A quick checklist for evaluating any posting:
- Does the job use ownership language ("own," "lead," "build") or service language ("support," "assist," "contribute")?
- Is the reporting structure named, and does it make sense for a technical role?
- Does the job description mention AI and mention validation, governance, or editorial standards?
- Is the salary at or above market for the experience level requested?
- Does the company describe what makes their documentation complex, or do they just list tools?
If you get three or more "no" answers, keep looking.
The Part Everyone Gets Wrong About 2025
The best technical writing roles now include "manage AI documentation tools" as a responsibility.
That is not a threat. It is the job evolving into something more durable.
If a job description mentions AI, but also mentions editorial oversight, validation standards, and content strategy, that is a company that gets it. They understand that the work has shifted from content creation to content architecture. Practitioners who have been tracking this shift note that writers will need to focus more on content strategy, information architecture, and tooling, and less on raw writing output — while being expected to operate AI tools as qualified system operators, not passive users.
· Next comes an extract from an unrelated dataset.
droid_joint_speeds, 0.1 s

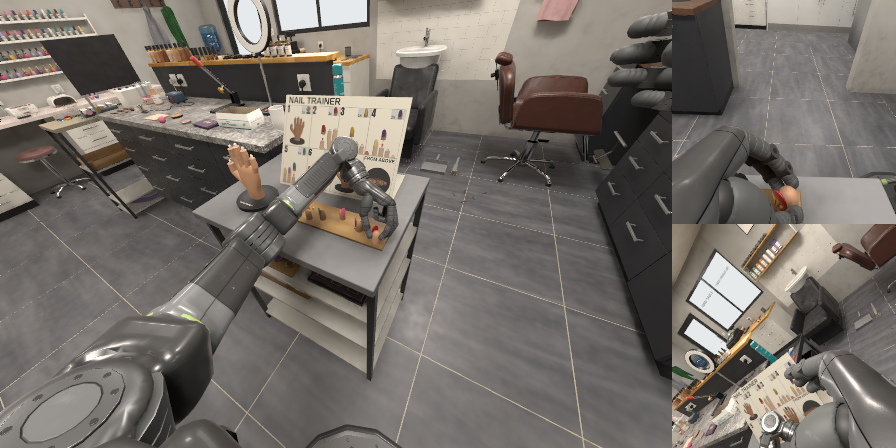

Roles that combine writing with knowledge management, information architecture, or developer experience are safer bets than pure production roles. The job descriptions worth pursuing are the ones that talk about building systems rather than creating content. Shopify's engineering blog describes documentation as an operational tool that allows a company to scale — and the companies that have internalized that idea write job descriptions that reflect it.
The cyborg model of technical writing — humans and AI working in close collaboration, with the writer steering, reviewing, and verifying — is the model that describes reality in 2025. The writer is not being replaced. The writer is being asked to operate a more powerful system. The question is whether the company you are evaluating understands that distinction.
If you are looking at a role that involves managing AI-generated documentation at scale — release notes, API references, changelogs — look for language that treats you as the system operator, not the system output. Unmanaged AI produces drift, hallucinations, and broken trust. Managed AI scales.
The companies hiring writers to validate and govern tools like Doc Holiday are the ones building documentation teams for the next decade, not dismantling them. They understand that AI generates the first draft from the code commit, but it takes a skilled operator to review it, catch the edge cases, and maintain architectural coherence. That is the workflow worth joining.